To evaluate if the Transformer can generalize to other tasks we performed experiments on English constituency parsing. This task presents specific challenges: the output is subject to strong structural constraints and is significantly longer than the input.
Furthermore, RNN sequence-to-sequence models have not been able to attain state-of-the-art results in small-data regimes \cite{KVparse15}.

We trained a 4-layer transformer with $d_{model} = 1024$ on the Wall Street Journal (WSJ) portion of the Penn Treebank \citep{marcus1993building}, about 40K training sentences. We also trained it in a semi-supervised setting, using the larger high-confidence and BerkleyParser corpora from with approximately 17M sentences \citep{KVparse15}. We used a vocabulary of 16K tokens for the WSJ only setting and a vocabulary of 32K tokens for the semi-supervised setting.

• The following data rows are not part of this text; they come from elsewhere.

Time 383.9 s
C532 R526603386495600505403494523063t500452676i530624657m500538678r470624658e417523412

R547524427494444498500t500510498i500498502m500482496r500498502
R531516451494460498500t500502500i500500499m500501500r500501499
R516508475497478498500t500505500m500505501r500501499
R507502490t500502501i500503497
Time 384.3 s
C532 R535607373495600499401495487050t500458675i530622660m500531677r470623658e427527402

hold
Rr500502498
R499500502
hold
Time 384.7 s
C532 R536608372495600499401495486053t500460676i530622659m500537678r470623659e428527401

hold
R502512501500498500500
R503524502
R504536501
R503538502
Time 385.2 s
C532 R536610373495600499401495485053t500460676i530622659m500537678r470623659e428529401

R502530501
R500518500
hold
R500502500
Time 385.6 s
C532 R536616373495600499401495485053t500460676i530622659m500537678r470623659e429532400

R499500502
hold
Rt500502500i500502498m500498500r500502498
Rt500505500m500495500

We performed only a small number of experiments to select the dropout, both attention and residual (section~\ref{sec:reg}), learning rates and beam size on the Section 22 development set, all other parameters remained unchanged from the English-to-German base translation model. During inference, we increased the maximum output length to input length + $300$. We used a beam size of $21$ and $\alpha=0.3$ for both WSJ only and the semi-supervised setting.

Our results in Table~\ref{tab:parsing-results} show that despite the lack of task-specific tuning our model performs surprisingly well, yielding better results than all previously reported models with the exception of the Recurrent Neural Network Grammar \cite{dyer-rnng:16}.

In contrast to RNN sequence-to-sequence models \citep{KVparse15}, the Transformer outperforms the BerkeleyParser \cite{petrov-EtAl:2006:ACL} even when training only on the WSJ training set of 40K sentences.